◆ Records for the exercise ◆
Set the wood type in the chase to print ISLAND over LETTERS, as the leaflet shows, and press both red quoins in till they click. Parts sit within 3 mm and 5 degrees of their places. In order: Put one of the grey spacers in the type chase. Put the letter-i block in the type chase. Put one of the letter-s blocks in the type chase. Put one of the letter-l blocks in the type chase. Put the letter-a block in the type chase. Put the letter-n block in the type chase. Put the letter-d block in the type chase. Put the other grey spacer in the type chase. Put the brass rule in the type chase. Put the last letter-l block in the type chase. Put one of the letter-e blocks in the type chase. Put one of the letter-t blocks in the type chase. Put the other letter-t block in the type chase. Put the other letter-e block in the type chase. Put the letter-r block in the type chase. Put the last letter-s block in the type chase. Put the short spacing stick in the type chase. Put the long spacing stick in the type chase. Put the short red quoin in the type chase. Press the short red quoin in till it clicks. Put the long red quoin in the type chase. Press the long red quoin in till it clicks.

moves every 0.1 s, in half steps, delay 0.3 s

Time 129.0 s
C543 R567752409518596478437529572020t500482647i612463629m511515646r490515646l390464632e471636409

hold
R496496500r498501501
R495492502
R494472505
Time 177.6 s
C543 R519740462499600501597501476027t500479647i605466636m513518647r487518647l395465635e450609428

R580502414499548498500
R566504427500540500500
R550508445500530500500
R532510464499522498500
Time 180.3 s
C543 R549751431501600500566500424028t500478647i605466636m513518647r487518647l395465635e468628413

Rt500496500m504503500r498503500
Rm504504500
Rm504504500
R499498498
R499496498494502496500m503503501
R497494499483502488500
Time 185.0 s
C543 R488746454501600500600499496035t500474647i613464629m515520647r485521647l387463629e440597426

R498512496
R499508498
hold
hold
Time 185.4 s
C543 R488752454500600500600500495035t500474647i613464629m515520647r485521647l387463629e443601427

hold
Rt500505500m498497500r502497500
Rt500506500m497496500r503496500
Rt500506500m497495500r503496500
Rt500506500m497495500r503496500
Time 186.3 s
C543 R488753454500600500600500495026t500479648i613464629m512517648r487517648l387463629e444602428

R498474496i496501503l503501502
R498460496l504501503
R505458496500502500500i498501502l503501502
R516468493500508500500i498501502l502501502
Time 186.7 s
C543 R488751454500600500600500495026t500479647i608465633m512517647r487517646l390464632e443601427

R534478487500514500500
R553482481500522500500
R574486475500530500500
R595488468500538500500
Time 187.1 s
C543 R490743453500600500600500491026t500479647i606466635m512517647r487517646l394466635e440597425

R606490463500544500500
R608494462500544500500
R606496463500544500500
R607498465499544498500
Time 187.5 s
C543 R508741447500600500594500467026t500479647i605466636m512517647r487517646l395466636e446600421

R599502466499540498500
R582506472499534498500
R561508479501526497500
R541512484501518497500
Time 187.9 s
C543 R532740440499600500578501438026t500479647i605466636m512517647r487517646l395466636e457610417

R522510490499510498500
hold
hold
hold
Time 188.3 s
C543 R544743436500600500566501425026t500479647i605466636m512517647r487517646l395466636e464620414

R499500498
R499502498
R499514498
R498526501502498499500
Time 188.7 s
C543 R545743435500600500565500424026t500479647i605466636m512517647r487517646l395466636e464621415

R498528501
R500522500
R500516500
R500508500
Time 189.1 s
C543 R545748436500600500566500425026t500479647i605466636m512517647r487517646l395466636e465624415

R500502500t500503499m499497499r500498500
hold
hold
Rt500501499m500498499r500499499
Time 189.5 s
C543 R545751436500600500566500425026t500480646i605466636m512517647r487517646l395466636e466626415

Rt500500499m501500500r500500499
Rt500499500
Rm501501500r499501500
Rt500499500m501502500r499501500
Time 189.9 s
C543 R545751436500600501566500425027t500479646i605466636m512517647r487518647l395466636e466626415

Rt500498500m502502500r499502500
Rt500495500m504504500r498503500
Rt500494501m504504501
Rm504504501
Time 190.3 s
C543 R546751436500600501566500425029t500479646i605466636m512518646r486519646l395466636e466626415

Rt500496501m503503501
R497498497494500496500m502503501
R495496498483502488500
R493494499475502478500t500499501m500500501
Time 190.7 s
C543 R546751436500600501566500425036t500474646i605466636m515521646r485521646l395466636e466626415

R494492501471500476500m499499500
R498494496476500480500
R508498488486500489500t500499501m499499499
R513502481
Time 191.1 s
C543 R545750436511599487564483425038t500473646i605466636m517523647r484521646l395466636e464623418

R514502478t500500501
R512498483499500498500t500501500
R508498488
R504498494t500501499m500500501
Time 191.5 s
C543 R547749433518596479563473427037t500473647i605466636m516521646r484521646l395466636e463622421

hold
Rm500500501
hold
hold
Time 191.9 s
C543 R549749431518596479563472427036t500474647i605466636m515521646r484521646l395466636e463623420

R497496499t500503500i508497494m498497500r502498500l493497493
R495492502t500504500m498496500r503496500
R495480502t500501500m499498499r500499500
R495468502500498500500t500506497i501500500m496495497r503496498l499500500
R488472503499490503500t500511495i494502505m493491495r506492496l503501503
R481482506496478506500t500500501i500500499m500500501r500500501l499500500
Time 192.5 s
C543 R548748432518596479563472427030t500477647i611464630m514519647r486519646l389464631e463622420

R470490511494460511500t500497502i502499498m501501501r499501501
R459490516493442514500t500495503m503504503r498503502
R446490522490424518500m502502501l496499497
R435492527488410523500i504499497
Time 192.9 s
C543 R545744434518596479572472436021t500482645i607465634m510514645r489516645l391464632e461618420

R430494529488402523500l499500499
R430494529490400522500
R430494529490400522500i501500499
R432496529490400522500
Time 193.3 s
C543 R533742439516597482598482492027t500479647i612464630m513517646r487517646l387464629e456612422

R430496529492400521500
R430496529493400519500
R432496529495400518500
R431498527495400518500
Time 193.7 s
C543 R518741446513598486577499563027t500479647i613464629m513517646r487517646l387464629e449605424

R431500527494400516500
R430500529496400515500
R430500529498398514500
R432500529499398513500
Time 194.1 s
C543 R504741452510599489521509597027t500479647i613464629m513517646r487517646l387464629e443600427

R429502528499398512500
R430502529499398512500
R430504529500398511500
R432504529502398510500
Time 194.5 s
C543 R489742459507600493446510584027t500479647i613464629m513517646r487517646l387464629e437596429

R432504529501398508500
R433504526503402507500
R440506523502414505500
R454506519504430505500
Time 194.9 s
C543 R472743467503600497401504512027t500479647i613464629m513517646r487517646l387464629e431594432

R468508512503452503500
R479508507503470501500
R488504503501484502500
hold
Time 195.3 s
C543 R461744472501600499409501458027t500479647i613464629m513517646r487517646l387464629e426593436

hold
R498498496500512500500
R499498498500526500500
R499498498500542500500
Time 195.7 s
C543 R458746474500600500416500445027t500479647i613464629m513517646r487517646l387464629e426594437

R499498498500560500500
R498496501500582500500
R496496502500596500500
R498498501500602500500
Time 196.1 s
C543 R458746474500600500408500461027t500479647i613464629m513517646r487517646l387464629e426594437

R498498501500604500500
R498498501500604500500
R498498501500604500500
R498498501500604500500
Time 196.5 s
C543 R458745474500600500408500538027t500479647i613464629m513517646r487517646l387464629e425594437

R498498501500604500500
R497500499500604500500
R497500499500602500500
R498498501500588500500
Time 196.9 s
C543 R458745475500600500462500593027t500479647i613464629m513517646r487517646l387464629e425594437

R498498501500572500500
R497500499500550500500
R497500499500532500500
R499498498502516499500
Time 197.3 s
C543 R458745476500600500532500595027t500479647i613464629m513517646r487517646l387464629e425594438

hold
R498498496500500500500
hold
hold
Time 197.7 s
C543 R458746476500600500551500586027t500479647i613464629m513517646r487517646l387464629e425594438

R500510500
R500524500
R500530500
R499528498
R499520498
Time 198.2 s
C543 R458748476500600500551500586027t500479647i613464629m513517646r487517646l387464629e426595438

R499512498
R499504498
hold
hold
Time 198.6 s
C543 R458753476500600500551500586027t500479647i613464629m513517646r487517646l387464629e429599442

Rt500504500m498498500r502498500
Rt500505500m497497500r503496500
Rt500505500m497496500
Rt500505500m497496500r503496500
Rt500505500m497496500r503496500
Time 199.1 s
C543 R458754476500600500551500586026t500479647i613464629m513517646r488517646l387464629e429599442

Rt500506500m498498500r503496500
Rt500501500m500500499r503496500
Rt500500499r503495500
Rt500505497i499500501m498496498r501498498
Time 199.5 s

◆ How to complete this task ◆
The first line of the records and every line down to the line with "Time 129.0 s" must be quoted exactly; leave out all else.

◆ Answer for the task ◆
Set the wood type in the chase to print ISLAND over LETTERS, as the leaflet shows, and press both red quoins in till they click. Parts sit within 3 mm and 5 degrees of their places. In order: Put one of the grey spacers in the type chase. Put the letter-i block in the type chase. Put one of the letter-s blocks in the type chase. Put one of the letter-l blocks in the type chase. Put the letter-a block in the type chase. Put the letter-n block in the type chase. Put the letter-d block in the type chase. Put the other grey spacer in the type chase. Put the brass rule in the type chase. Put the last letter-l block in the type chase. Put one of the letter-e blocks in the type chase. Put one of the letter-t blocks in the type chase. Put the other letter-t block in the type chase. Put the other letter-e block in the type chase. Put the letter-r block in the type chase. Put the last letter-s block in the type chase. Put the short spacing stick in the type chase. Put the long spacing stick in the type chase. Put the short red quoin in the type chase. Press the short red quoin in till it clicks. Put the long red quoin in the type chase. Press the long red quoin in till it clicks.

moves every 0.1 s, in half steps, delay 0.3 s

Time 129.0 s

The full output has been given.